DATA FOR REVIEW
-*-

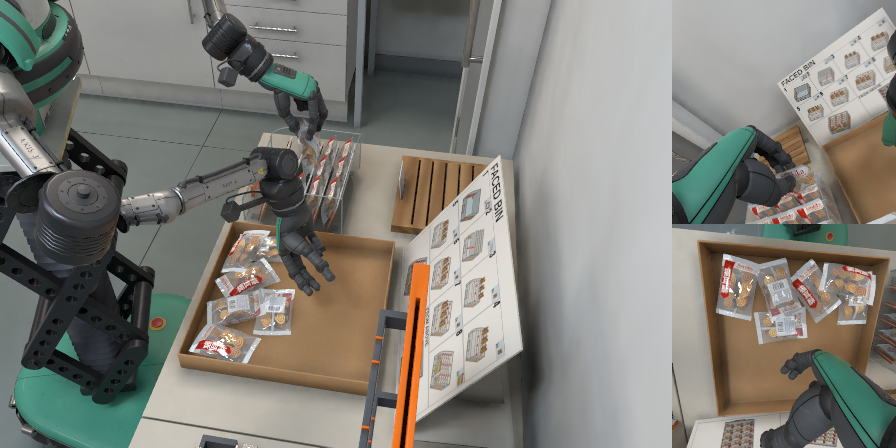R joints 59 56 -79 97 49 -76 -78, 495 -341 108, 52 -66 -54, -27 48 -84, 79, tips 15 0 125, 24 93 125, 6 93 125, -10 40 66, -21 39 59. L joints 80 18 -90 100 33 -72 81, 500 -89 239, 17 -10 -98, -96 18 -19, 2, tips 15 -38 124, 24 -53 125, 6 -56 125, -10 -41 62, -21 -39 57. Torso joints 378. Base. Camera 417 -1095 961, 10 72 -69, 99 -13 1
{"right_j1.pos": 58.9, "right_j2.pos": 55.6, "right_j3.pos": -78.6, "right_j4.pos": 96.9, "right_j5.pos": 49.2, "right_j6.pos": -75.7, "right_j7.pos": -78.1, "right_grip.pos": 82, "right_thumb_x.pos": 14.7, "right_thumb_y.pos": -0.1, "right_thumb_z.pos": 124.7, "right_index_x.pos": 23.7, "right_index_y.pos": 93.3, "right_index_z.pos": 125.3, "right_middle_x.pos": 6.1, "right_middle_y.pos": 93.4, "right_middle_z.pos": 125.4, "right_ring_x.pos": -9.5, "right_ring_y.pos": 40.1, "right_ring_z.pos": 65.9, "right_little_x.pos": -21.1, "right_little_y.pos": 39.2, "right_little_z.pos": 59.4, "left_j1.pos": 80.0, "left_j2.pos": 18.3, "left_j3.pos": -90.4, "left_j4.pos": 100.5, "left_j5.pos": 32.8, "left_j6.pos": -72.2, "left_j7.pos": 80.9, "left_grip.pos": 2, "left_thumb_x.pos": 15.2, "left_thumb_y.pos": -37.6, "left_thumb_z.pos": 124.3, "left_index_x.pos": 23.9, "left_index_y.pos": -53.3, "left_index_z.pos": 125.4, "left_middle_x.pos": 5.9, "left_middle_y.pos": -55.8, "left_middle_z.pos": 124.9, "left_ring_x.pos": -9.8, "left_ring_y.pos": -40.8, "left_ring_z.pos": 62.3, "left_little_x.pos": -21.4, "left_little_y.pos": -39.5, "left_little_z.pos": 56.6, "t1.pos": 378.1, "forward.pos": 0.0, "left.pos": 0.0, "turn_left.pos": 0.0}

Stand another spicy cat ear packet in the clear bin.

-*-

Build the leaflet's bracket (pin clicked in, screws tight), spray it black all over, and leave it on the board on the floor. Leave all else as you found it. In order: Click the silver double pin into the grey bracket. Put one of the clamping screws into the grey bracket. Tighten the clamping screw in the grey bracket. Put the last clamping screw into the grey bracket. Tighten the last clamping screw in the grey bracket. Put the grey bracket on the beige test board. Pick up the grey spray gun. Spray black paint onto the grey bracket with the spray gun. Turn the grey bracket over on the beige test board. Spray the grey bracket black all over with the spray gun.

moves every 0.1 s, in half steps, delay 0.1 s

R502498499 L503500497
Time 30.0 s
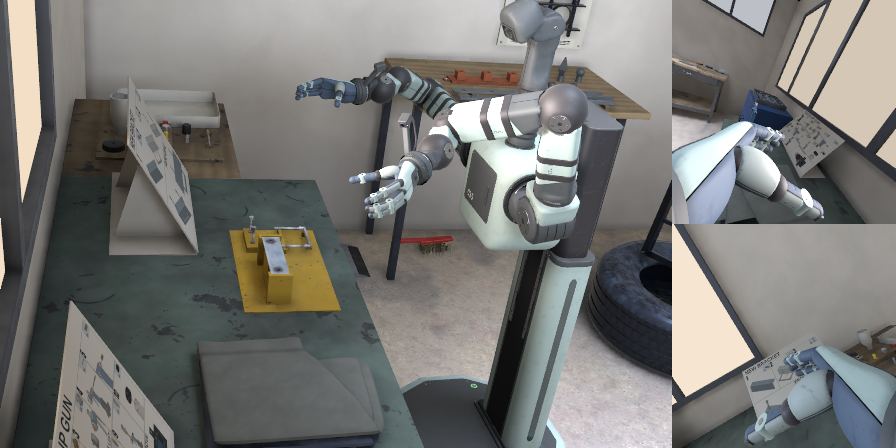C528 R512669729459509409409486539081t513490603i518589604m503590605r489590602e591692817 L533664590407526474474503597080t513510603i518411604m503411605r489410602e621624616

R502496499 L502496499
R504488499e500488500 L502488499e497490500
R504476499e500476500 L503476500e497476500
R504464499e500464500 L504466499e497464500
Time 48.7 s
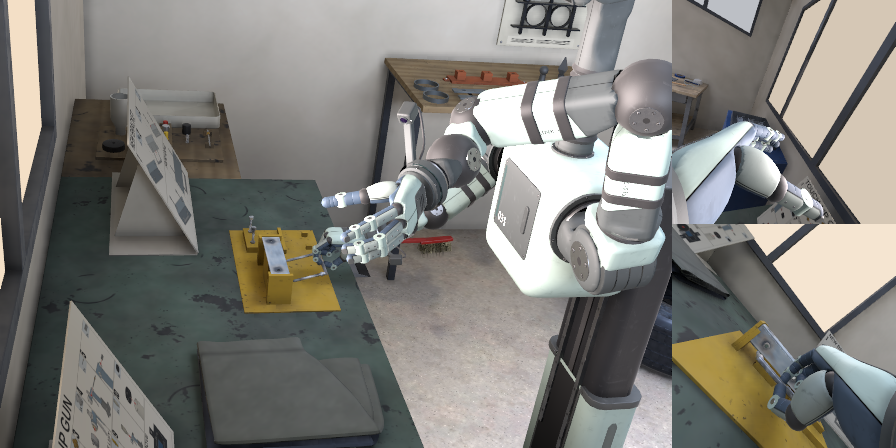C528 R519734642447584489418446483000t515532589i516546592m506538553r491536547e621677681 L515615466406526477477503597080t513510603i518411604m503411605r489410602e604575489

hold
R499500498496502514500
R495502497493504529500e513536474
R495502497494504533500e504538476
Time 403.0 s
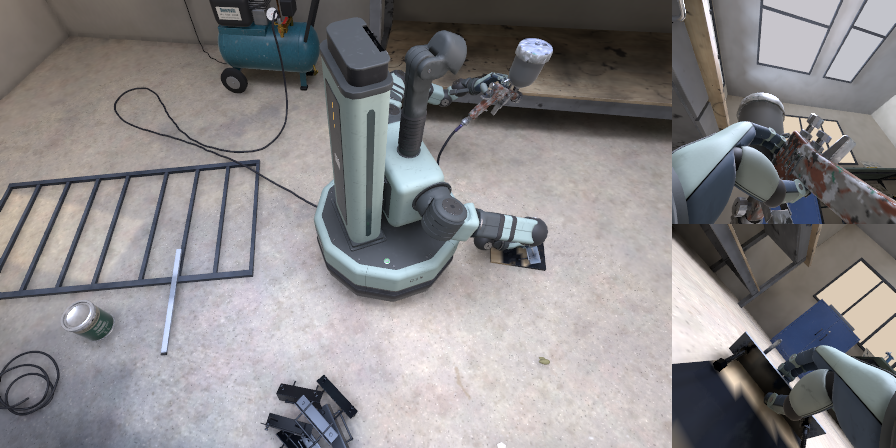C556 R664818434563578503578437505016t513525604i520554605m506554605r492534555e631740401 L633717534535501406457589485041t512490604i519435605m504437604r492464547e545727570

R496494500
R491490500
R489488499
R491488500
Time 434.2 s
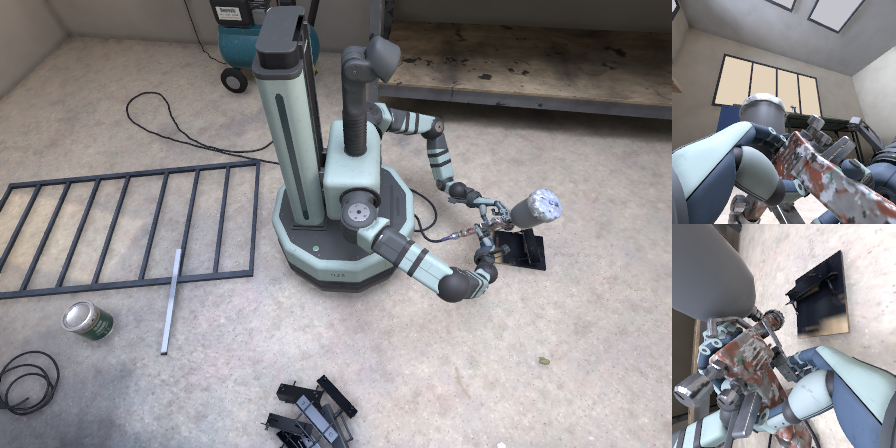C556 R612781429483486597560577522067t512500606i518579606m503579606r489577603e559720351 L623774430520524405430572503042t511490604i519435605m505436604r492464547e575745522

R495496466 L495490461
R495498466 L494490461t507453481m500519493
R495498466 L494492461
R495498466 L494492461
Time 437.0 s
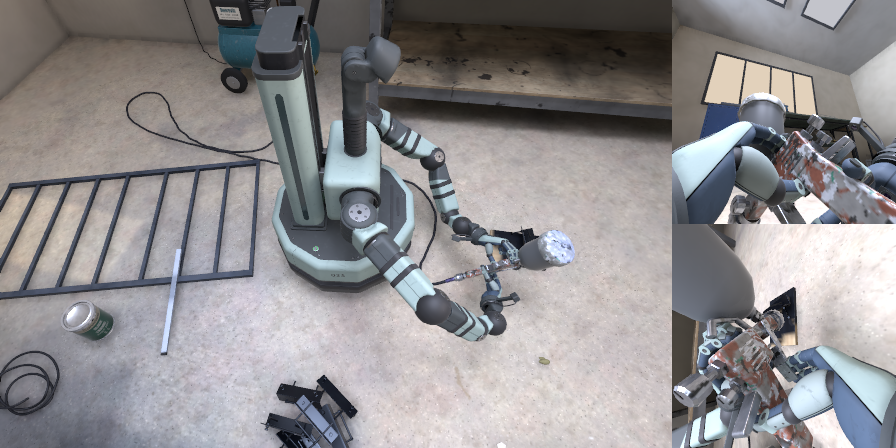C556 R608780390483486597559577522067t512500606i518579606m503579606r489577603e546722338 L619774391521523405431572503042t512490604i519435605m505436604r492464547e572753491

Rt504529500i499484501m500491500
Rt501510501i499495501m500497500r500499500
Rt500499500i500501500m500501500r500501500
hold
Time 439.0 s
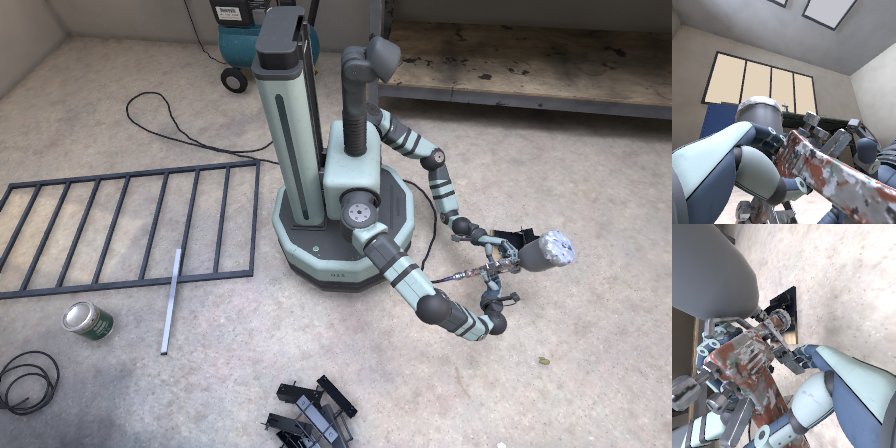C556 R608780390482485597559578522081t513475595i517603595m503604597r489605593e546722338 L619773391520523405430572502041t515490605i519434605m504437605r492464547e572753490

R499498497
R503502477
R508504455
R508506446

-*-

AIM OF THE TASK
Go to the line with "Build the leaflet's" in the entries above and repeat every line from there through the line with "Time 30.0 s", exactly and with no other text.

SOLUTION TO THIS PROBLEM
Build the leaflet's bracket (pin clicked in, screws tight), spray it black all over, and leave it on the board on the floor. Leave all else as you found it. In order: Click the silver double pin into the grey bracket. Put one of the clamping screws into the grey bracket. Tighten the clamping screw in the grey bracket. Put the last clamping screw into the grey bracket. Tighten the last clamping screw in the grey bracket. Put the grey bracket on the beige test board. Pick up the grey spray gun. Spray black paint onto the grey bracket with the spray gun. Turn the grey bracket over on the beige test board. Spray the grey bracket black all over with the spray gun.

moves every 0.1 s, in half steps, delay 0.1 s

R502498499 L503500497
Time 30.0 s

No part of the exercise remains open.